AThe three largest deals were: BVNK (a payments fintech, $1.8B), Kalshi (a prediction market platform, $1B), and a strategic investment in Polymarket by Intercontinental Exchange ($600M). Together, they totaled approximately $3.4 billion.

QHow did the investment focus of venture capital in crypto shift in Q1 2026 compared to previous cycles?

AVC funding shifted dramatically away from the previous cycle's darlings like DeFi, NFTs, and gaming. The top sectors were Payments/Stablecoins ($2.39B), Prediction Markets ($1.72B), and Financial/CeFi services ($835M), which together absorbed 72% of the quarter's disclosed funding.

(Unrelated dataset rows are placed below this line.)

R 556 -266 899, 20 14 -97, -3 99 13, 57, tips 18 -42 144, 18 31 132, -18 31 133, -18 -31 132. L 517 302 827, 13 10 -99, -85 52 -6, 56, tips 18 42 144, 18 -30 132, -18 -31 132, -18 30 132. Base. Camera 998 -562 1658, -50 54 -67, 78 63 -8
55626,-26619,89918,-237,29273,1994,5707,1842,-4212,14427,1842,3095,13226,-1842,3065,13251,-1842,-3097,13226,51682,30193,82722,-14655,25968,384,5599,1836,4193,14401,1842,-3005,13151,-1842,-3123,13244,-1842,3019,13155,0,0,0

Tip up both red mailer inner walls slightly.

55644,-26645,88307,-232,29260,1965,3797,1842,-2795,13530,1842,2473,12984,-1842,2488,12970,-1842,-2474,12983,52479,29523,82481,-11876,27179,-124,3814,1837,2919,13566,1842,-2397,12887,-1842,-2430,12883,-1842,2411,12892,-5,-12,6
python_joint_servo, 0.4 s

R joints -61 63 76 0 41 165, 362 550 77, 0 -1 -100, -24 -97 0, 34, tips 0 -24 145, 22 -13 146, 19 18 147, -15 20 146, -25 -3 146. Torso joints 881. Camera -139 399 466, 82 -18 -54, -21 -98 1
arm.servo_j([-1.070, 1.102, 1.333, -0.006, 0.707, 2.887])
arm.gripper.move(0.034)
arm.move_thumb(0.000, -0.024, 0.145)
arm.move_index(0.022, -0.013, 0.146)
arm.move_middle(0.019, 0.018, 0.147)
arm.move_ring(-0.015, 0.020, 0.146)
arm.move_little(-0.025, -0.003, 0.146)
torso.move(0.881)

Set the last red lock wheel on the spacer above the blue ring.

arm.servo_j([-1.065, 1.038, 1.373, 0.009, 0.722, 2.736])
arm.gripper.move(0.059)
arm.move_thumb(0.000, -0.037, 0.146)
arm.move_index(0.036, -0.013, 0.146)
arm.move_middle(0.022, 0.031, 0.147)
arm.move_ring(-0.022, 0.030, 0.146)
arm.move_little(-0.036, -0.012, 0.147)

QWhat contrasting actions did different types of funds take regarding their Bitcoin ETF holdings, as revealed in 13F filings?

ALong-term holders like sovereign wealth fund Mubadala increased its IBIT (iShares Bitcoin Trust) holdings by 46%, while several major hedge funds, including Brevan Howard, drastically reduced their exposure, cutting their IBIT holdings by 85%.